S'agissant du sport, la secrétaire d'État m'a fait valoir que ce budget doit s'apprécier en consolidant, outre les crédits du programme, les moyens de l'établissement public Centre national pour le développement du sport (CNDS) et le financement du programme support.
Ainsi considéré, l'effort financier de l'État en faveur du sport diminue de 3 %, ce qui est difficile pour la plupart des acteurs mais n'apparaît pas complètement anormal en période de restriction budgétaire.
Toutefois, la tendance lourde de déresponsabilisation du ministère et de débudgétisation avec l'utilisation « à tout va » du CNDS s'accentue encore.
Ainsi, aucune quote-part des économies sur les crédits auparavant consacrés au financement du droit à l'image collective (DIC), soit 24,9 millions sur la « demi-année » 2010, le DIC ayant été supprimé le 1er juillet 2010, n'est revenue au programme « Sport ». La disparition du DIC n'est d'ailleurs pour rien dans les difficultés financières rencontrées par les clubs sportifs, en particulier de football, lors de l'exercice 2009-2010, puisque celui-ci était encore en vigueur. En outre, le déficit des clubs de football s'élève à près de 200 millions d'euros : ce n'est donc pas la suppression du DIC qui modifiera beaucoup les choses. Tout ou partie de cet argent aurait pourtant été bien utile pour satisfaire de nouveaux besoins, en particulier le financement de la part de l'État, c'est-à-dire 150 millions d'euros, dans la construction ou la rénovation de stades de football aptes à accueillir l'Euro 2016, dont la France a obtenu l'organisation. Or, l'Etat a confié au CNDS le soin d'assurer le respect de cet engagement public. Dans un premier temps, il ne lui avait octroyé aucun moyen supplémentaire à cette fin. Si je m'étais étonné l'an dernier que les réserves du CNDS soient supérieures à 50 millions d'euros, l'établissement public ne dispose pourtant pas de quoi faire face à cette charge sans tailler dans ses autres actions, en particulier le développement du sport à l'échelle locale. Le Gouvernement vient d'annoncer le principe d'un prélèvement supplémentaire provisoire sur les mises de la Française des jeux pour que le CNDS puisse assumer sa charge. Je prends acte de cette annonce, qu'il faudra cependant traduire dans cette loi de finances. Toutefois, je ne me satisfais pas de ce qui s'apparente à une nouvelle opération de débudgétisation et je vous proposerai tout à l'heure un amendement symbolique à ce sujet.

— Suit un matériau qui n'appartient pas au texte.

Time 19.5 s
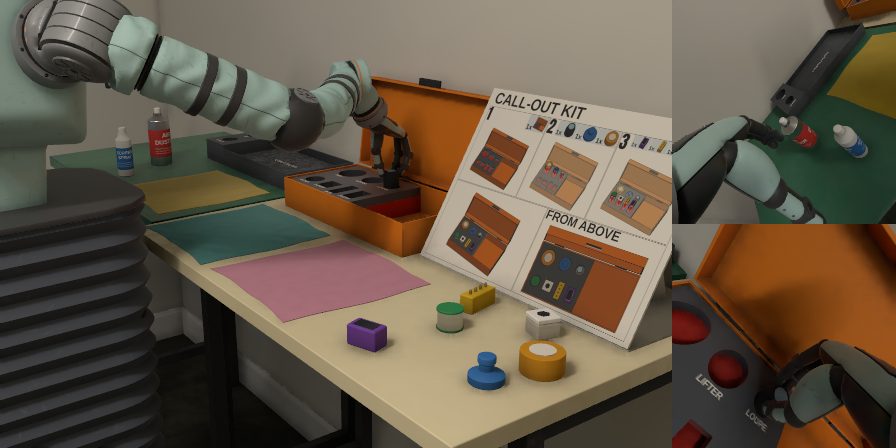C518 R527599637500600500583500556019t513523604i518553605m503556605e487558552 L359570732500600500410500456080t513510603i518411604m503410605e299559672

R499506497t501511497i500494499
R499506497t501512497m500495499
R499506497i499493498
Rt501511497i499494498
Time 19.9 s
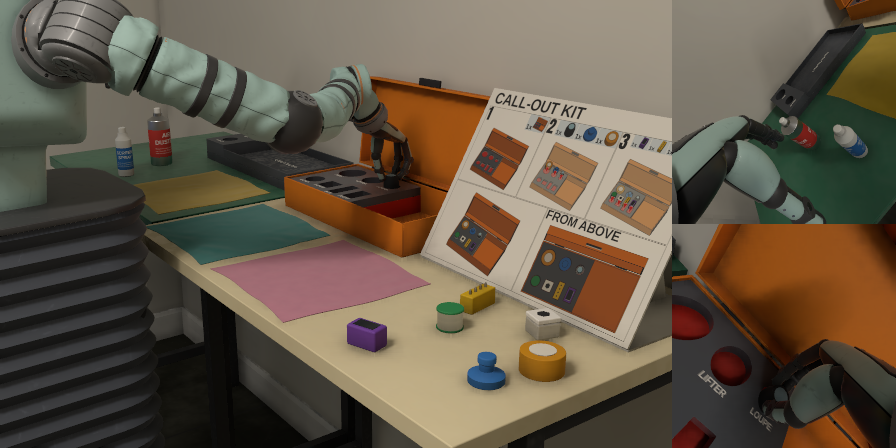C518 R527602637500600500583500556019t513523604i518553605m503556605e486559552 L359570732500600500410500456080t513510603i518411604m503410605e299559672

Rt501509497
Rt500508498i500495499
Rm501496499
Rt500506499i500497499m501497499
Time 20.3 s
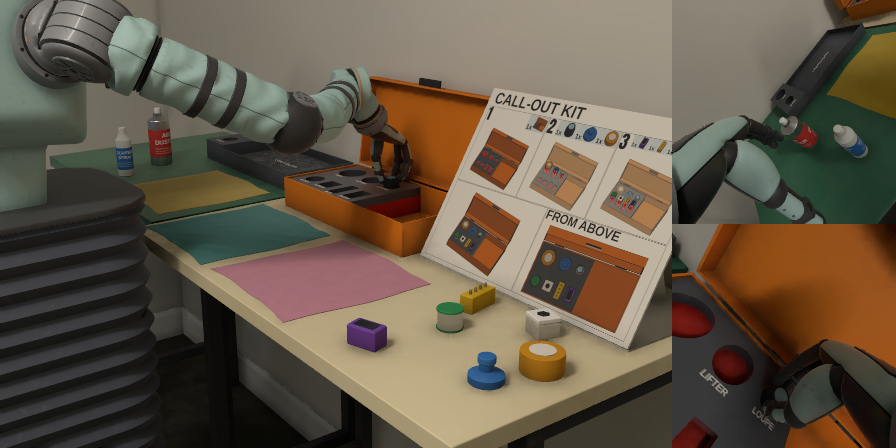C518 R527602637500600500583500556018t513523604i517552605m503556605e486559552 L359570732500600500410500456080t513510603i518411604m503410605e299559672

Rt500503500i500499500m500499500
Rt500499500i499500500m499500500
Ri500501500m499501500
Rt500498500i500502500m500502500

J'en viens à la question du Stade de France, déjà étudiée à de nombreuses reprises : le budget affecté à la pénalité à verser par l'Etat au consortium gestionnaire au titre de l'absence de club résident passe de 7,5 à 5 millions d'euros en 2011, sans que cette diminution soit commentée dans les documents budgétaires. Le Gouvernement devra donc s'expliquer lors de la séance publique.
A propos du programme 163 « Jeunesse et vie associative », je relève la poursuite de l'effort financier engagé depuis l'année dernière. L'augmentation des crédits de 10 % à périmètre constant fait suite à une hausse de plus de 60 % en 2010, ce qui fait figure d'exception dans le contexte budgétaire actuel. Les crédits du programme s'élèvent ainsi à 212,4 millions en autorisations d'engagement et en crédits de paiement.
De plus, ce budget reflète des choix politiques clairs, prioritairement engagés autour du service civique et du Fonds d'expérimentations pour la jeunesse (FEJ). Même s'il est permis de s'interroger sur les conséquences de certains choix, notamment les coupes qui affecteront les postes FONJEP et les projets éducatifs locaux, il faut bien constater que l'accroissement des moyens ne s'est pas accompagné d'une logique de saupoudrage, de nombreuses actions considérées comme non prioritaires subissant des diminutions de crédits parfois notables.
Je souhaite néanmoins faire quelques observations.
Sur le service civique, la pertinence des crédits pour 2011, soit 75,3 millions d'euros, pose question. L'année dernière, le Gouvernement avait défendu bec et ongles une ligne budgétaire très optimiste, avec une évaluation de 10 000 volontaires. Or, cet objectif sera loin d'être atteint puisque, d'après ce que nous a dit M. Daubresse il y a deux semaines, seuls 8 500 jeunes ont posé leur candidature, sans même parler d'embauche.
Nous reviendrons bien sûr sur cette question lors de la prochaine loi de règlement, mais il faut rappeler que, poussé à un certain point, le volontarisme nuit à la crédibilité des meilleurs projets. L'objectif, fixé par le Président de la République, d'intégrer 10 % d'une classe d'âge, soit 75 000 jeunes, dans le dispositif, a-t-il encore un sens ? A supposer que les jeunes soient suffisamment nombreux à se porter volontaires, les moyens publics feront clairement défaut, au moins jusqu'en 2014 : ainsi, selon les plafonds figurant à l'article 6 du projet de loi de programmation des finances publiques pour les années 2011 à 2014, les crédits de la mission doivent progresser, à périmètre constant, de 50 millions d'euros sur trois ans. Cela ne permet absolument pas de financer l'arrivée de 75 000 jeunes ! La somme nécessaire, soit 500 millions d'euros, dépasse d'ailleurs la totalité des crédits de la mission prévus pour 2014. Là encore, l'honnêteté et le souci de crédibilité des politiques publiques imposeraient une redéfinition plus réaliste des objectifs réellement assignés au service civique, cohérente avec le projet de loi de programmation des finances publiques.
S'agissant du Fonds d'expérimentations pour la jeunesse (FEJ), la diminution de crédits de 45 à 25 millions d'euros s'inscrit dans une trajectoire globale et doit être tempérée par la réserve actuelle d'une trentaine de millions. Toutefois, cette évolution nous amène à nous interroger sur la pérennité de cette structure.
En outre, comme l'an dernier, les documents du ministère ne précisent pas ce que deviendront les expérimentations une fois qu'elles auront été évaluées, surtout si elles s'avèrent concluantes. Or, il s'agit d'une question d'importance : l'objectif d'autonomie financière est-il assigné aux acteurs des expérimentations ou bien ce dispositif est-il inflationniste par nature, en créant de la dépense publique ? L'année prochaine, je continuerai à contrôler l'action de ce fonds et à évaluer les programmes qu'il finance.
En raison des remarques de fond dont je vous ai fait part, j'ai hésité à préconiser le rejet des crédits de la mission. Cependant, comme je n'aurais probablement pas été suivi par la majorité de la commission, je vous proposerai une autre démarche, consistant à voter ce budget, sous le bénéfice de l'adoption d'un amendement.